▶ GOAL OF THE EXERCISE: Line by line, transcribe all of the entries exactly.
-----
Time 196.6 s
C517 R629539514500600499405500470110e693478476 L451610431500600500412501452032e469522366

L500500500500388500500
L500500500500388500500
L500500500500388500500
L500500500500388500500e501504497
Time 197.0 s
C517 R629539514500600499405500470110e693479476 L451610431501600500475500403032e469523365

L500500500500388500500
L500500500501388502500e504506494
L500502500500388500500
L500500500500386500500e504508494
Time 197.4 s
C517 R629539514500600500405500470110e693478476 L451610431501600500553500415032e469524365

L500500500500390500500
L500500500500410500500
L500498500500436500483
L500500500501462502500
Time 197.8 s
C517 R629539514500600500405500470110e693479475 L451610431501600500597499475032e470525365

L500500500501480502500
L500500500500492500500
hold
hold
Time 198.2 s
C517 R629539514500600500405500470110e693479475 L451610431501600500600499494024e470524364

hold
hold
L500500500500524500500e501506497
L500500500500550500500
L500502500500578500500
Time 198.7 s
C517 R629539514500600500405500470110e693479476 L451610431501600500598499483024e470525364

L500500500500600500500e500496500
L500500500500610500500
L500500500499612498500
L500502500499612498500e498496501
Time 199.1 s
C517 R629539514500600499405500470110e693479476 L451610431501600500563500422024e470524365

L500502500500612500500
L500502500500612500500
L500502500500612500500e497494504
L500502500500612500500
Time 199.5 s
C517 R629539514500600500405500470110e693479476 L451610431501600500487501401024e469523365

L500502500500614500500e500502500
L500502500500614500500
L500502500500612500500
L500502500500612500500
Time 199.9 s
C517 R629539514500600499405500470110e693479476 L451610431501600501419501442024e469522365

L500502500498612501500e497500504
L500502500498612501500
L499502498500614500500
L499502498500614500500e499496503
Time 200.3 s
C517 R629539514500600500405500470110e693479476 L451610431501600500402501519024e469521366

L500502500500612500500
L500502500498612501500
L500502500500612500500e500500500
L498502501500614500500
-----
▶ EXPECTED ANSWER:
Time 196.6 s
C517 R629539514500600499405500470110e693478476 L451610431500600500412501452032e469522366

L500500500500388500500
L500500500500388500500
L500500500500388500500
L500500500500388500500e501504497
Time 197.0 s
C517 R629539514500600499405500470110e693479476 L451610431501600500475500403032e469523365

L500500500500388500500
L500500500501388502500e504506494
L500502500500388500500
L500500500500386500500e504508494
Time 197.4 s
C517 R629539514500600500405500470110e693478476 L451610431501600500553500415032e469524365

L500500500500390500500
L500500500500410500500
L500498500500436500483
L500500500501462502500
Time 197.8 s
C517 R629539514500600500405500470110e693479475 L451610431501600500597499475032e470525365

L500500500501480502500
L500500500500492500500
hold
hold
Time 198.2 s
C517 R629539514500600500405500470110e693479475 L451610431501600500600499494024e470524364

hold
hold
L500500500500524500500e501506497
L500500500500550500500
L500502500500578500500
Time 198.7 s
C517 R629539514500600500405500470110e693479476 L451610431501600500598499483024e470525364

L500500500500600500500e500496500
L500500500500610500500
L500500500499612498500
L500502500499612498500e498496501
Time 199.1 s
C517 R629539514500600499405500470110e693479476 L451610431501600500563500422024e470524365

L500502500500612500500
L500502500500612500500
L500502500500612500500e497494504
L500502500500612500500
Time 199.5 s
C517 R629539514500600500405500470110e693479476 L451610431501600500487501401024e469523365

L500502500500614500500e500502500
L500502500500614500500
L500502500500612500500
L500502500500612500500
Time 199.9 s
C517 R629539514500600499405500470110e693479476 L451610431501600501419501442024e469522365

L500502500498612501500e497500504
L500502500498612501500
L499502498500614500500
L499502498500614500500e499496503
Time 200.3 s
C517 R629539514500600500405500470110e693479476 L451610431501600500402501519024e469521366

L500502500500612500500
L500502500498612501500
L500502500500612500500e500500500
L498502501500614500500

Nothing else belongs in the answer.